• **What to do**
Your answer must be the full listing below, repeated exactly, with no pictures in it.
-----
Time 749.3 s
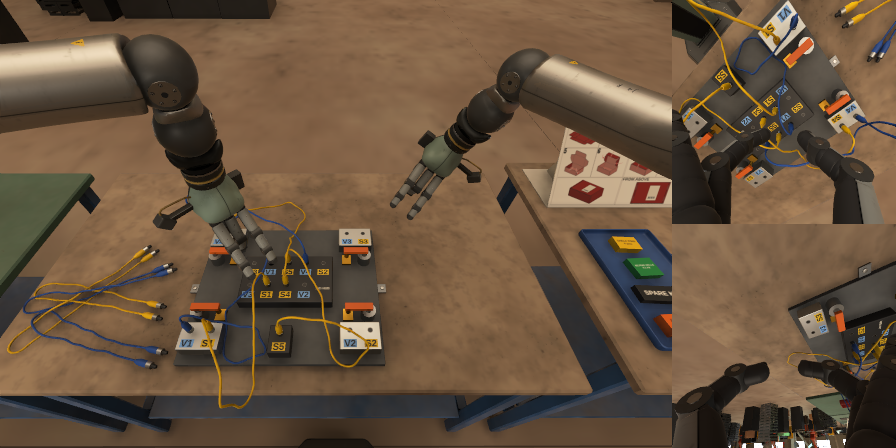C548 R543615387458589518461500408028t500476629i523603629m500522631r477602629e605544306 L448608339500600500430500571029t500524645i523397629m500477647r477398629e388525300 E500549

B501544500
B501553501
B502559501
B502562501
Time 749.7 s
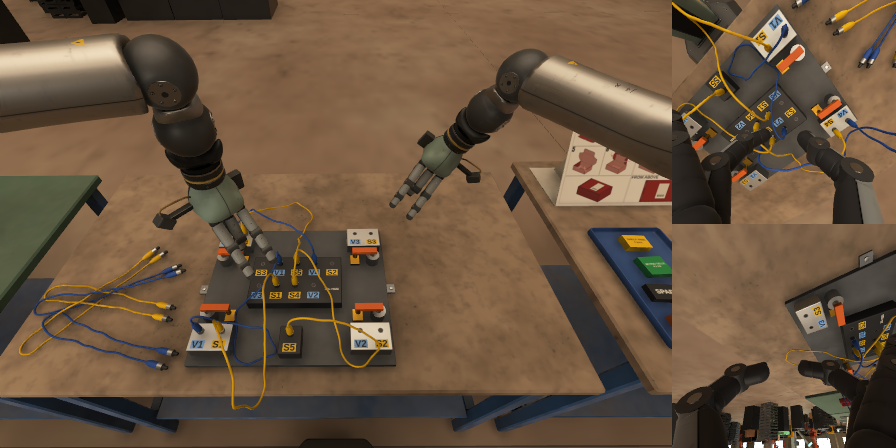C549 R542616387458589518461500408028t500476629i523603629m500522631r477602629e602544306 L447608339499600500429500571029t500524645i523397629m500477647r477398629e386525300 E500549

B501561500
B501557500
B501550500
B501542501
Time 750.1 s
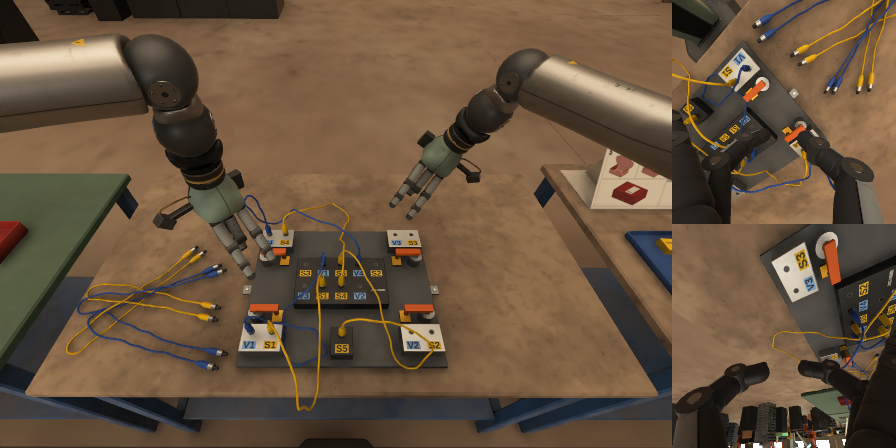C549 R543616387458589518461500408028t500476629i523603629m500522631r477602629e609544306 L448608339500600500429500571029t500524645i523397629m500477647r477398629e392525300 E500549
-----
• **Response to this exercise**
Time 749.3 s
C548 R543615387458589518461500408028t500476629i523603629m500522631r477602629e605544306 L448608339500600500430500571029t500524645i523397629m500477647r477398629e388525300 E500549

B501544500
B501553501
B502559501
B502562501
Time 749.7 s
C549 R542616387458589518461500408028t500476629i523603629m500522631r477602629e602544306 L447608339499600500429500571029t500524645i523397629m500477647r477398629e386525300 E500549

B501561500
B501557500
B501550500
B501542501
Time 750.1 s
C549 R543616387458589518461500408028t500476629i523603629m500522631r477602629e609544306 L448608339500600500429500571029t500524645i523397629m500477647r477398629e392525300 E500549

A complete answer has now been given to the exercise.